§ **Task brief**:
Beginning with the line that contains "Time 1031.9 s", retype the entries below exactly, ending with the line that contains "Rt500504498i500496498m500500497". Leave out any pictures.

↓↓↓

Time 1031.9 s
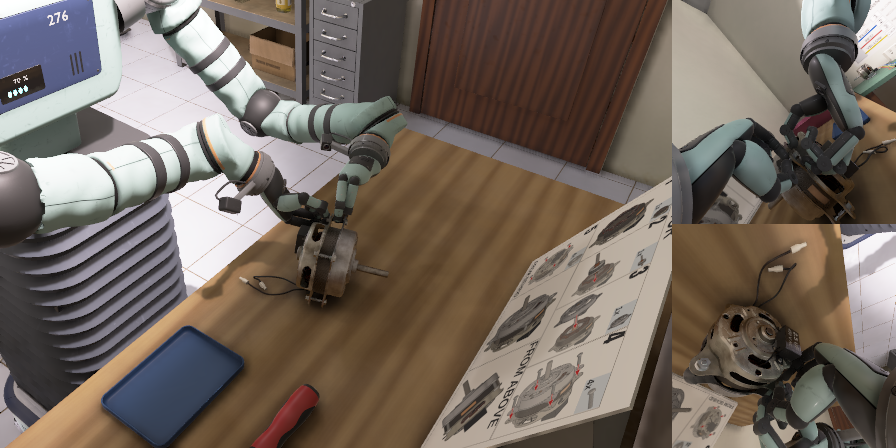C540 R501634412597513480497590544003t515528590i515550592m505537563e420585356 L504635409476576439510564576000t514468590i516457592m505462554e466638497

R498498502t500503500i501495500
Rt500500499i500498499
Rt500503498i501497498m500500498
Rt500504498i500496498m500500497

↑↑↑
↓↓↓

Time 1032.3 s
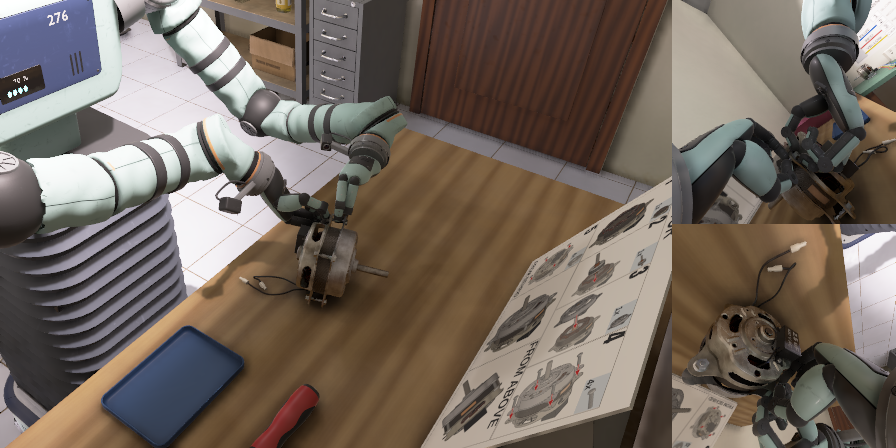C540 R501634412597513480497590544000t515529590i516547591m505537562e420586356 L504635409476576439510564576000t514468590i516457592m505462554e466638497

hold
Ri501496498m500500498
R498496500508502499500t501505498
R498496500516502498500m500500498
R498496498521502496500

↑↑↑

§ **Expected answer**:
Time 1031.9 s
C540 R501634412597513480497590544003t515528590i515550592m505537563e420585356 L504635409476576439510564576000t514468590i516457592m505462554e466638497

R498498502t500503500i501495500
Rt500500499i500498499
Rt500503498i501497498m500500498
Rt500504498i500496498m500500497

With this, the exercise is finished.